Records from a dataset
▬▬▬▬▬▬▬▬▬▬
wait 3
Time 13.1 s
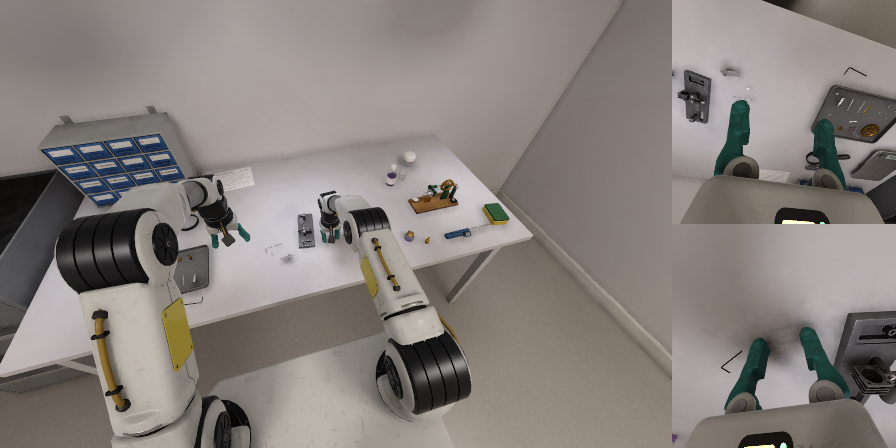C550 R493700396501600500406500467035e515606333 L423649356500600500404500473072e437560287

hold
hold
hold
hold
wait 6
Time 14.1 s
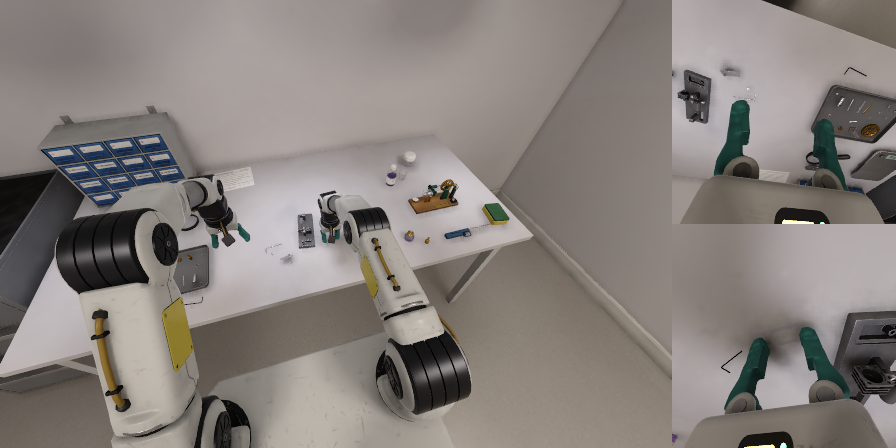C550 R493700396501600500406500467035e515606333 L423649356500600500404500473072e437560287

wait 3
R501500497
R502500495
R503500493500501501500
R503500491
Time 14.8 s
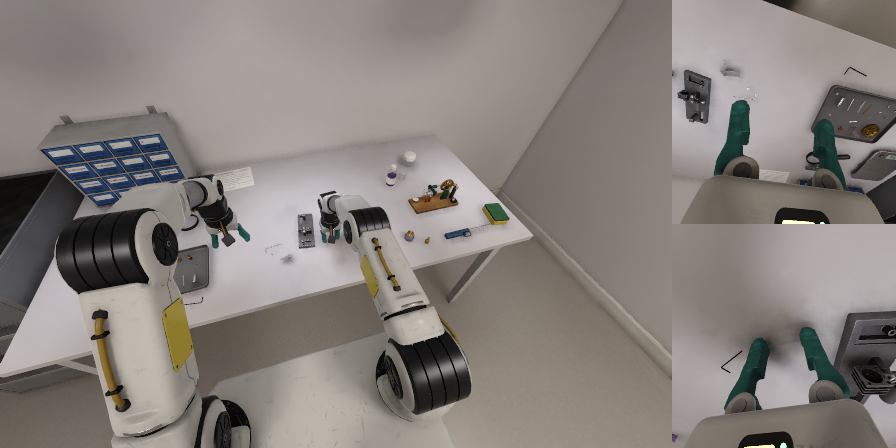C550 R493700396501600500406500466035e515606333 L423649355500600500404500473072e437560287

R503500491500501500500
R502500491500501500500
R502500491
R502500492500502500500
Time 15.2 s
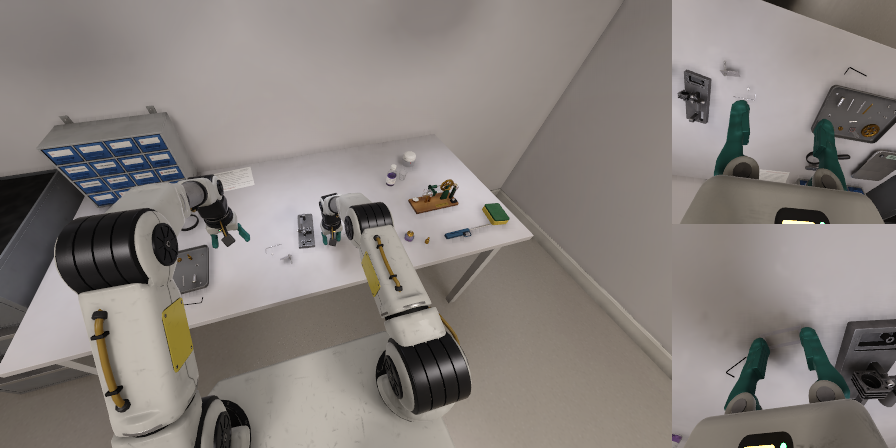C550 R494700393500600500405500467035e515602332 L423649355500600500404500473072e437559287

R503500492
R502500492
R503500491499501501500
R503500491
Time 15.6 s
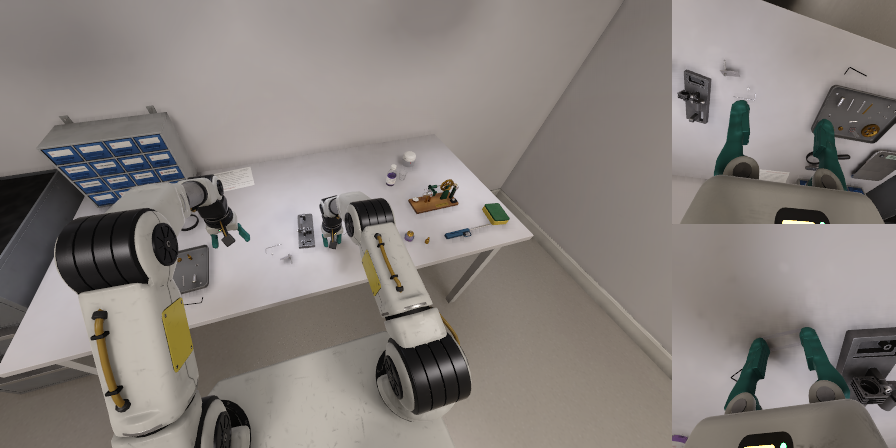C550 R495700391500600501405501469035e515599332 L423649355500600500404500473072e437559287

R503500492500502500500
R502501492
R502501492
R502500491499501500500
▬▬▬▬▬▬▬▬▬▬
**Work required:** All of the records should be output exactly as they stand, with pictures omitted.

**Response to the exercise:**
wait 3
Time 13.1 s
C550 R493700396501600500406500467035e515606333 L423649356500600500404500473072e437560287

hold
hold
hold
hold
wait 6
Time 14.1 s
C550 R493700396501600500406500467035e515606333 L423649356500600500404500473072e437560287

wait 3
R501500497
R502500495
R503500493500501501500
R503500491
Time 14.8 s
C550 R493700396501600500406500466035e515606333 L423649355500600500404500473072e437560287

R503500491500501500500
R502500491500501500500
R502500491
R502500492500502500500
Time 15.2 s
C550 R494700393500600500405500467035e515602332 L423649355500600500404500473072e437559287

R503500492
R502500492
R503500491499501501500
R503500491
Time 15.6 s
C550 R495700391500600501405501469035e515599332 L423649355500600500404500473072e437559287

R503500492500502500500
R502501492
R502501492
R502500491499501500500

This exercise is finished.